We present a low-stack implementation of the module-lattice signature scheme HAETAE, targeting microcontrollers with 8 kB-16 kB of available SRAM. On such devices, peak stack usage is often the binding constraint, and HAETAE's hyperball-based sampler, large transient polynomial vectors, and variable-length signature payloads (hint and high-bits arrays) pose a particular challenge. To address this we introduce (i) Rejection-aware pass decomposition, which isolates encoding to the post-acceptance path; (ii) Component-level early rejection, which short-circuits the response computation when a partial norm already exceeds the bound; and (iii) Reverse-order streaming entropy coding using range Asymmetric Numeral Systems (rANS), which eliminates full hint and high-bits staging buffers. Combined with streamed matrix generation, a two-pass hyperball sampler with streaming Gaussian backend, and row-streamed verification, these techniques bring Signing stack from 71 kB-141 kB in the reference implementation down to 5.8 kB-6.0 kB, key generation to 4.7 kB-5.7 kB, and verification to 4.7 kB-4.8 kB across all three security levels. Our pure C implementation covers all three security levels (HAETAE-2/3/5), whose optimization paths differ due to the public-key domain (d>0 vs. d=0) and rejection structure.
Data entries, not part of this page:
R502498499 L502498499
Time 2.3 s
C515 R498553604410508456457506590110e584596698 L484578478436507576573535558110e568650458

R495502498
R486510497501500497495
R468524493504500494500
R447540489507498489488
We implement our optimization on a Nucleo-L4R5ZI and compare to the reference pqm4 (for HAETAE-2 and -3) and a recently published memory-optimized implementation (targeting HAETAE-5 only). We reduce HAETAE-2, -3, and -5 stack by respectively 75, 86 and 8 % for key generation, 92, 95 and 24 % for signature generation, and 85, 91 and 22 % for verification. Depending on the parameter set, this impacts performance by at most a factor 1.8 and 3.4 for key and signature generation respectively, while even offering a performance improvement up to 18 % for verification. Verification at all security levels fits within 8 kB of RAM (signature buffer + stack) and is 2.34-3.34x faster than ML-DSA m4fstack at each comparable security level. We additionally validate portability under RIOT-OS on ARM Cortex-M4 and RISC-V targets.
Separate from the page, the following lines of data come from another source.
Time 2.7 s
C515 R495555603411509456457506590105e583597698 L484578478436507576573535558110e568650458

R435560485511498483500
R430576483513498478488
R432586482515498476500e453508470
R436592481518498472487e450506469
翻译：本文针对SRAM仅有8 kB-16 kB的微控制器，提出了一种模块格签名方案HAETAE的低栈实现。在此类设备上，峰值栈使用往往是主要约束，而HAETAE基于超球的采样器、大型瞬态多项式向量以及可变长度签名载荷（提示位数组与高位数组）带来了特殊挑战。为解决此问题，我们引入了：(i) 感知拒绝的遍分解技术，将编码过程隔离至签名接受后的路径；(ii) 组件级早期拒绝机制，当部分范数已超出边界时立即短路响应计算；(iii) 基于范围非对称数字系统（rANS）的逆序流式熵编码，从而消除完整的提示位与高位暂存缓冲区。结合流式矩阵生成、带流式高斯后端的双遍超球采样器以及行流式验证，这些技术将参考实现中71 kB-141 kB的签名栈降至5.8 kB-6.0 kB，密钥生成栈降至4.7 kB-5.7 kB，验证栈降至4.7 kB-4.8 kB（覆盖全部三个安全等级）。我们的纯C实现涵盖所有三个安全等级（HAETAE-2/3/5），其优化路径因公钥域（d>0与d=0）及拒绝结构的不同而存在差异。我们在Nucleo-L4R5ZI开发板上实施优化，并与参考实现pqm4（针对HAETAE-2与-3）及近期发表的内存优化实现（仅针对HAETAE-5）进行对比。在密钥生成中，我们分别将HAETAE-2、-3与-5的栈使用量降低75%、86%与8%；签名生成中降低92%、95%与24%；验证中降低85%、91%与22%。根据参数集的不同，这会导致密钥生成性能最多下降1.8倍，签名生成性能最多下降3.4倍，但验证性能反而提升最高18%。所有安全等级的验证均可适配于8 kB RAM（签名缓冲区+栈），且在每个可比安全等级上比ML-DSA m4fstack快2.34-3.34倍。我们还在ARM Cortex-M4与RISC-V平台上基于RIOT-OS验证了其可移植性。